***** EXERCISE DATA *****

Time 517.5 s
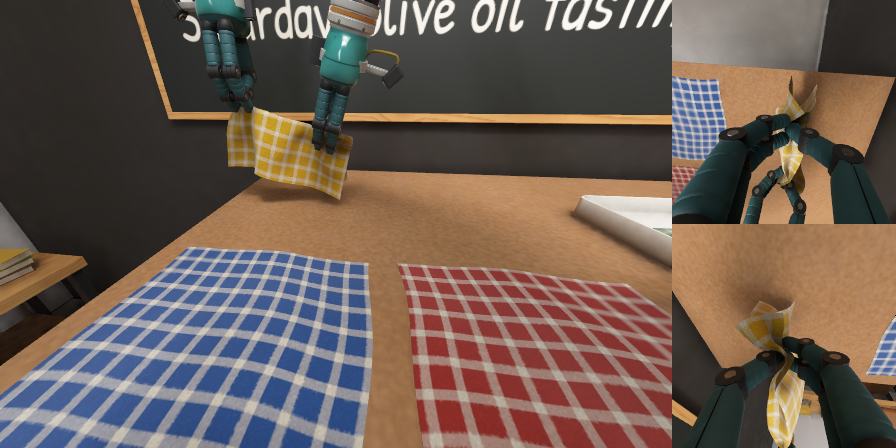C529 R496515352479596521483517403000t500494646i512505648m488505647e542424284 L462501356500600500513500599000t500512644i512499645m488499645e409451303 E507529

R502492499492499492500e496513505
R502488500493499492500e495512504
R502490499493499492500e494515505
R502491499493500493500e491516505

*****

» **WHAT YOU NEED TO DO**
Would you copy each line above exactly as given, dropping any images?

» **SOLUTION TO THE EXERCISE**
Time 517.5 s
C529 R496515352479596521483517403000t500494646i512505648m488505647e542424284 L462501356500600500513500599000t500512644i512499645m488499645e409451303 E507529

R502492499492499492500e496513505
R502488500493499492500e495512504
R502490499493499492500e494515505
R502491499493500493500e491516505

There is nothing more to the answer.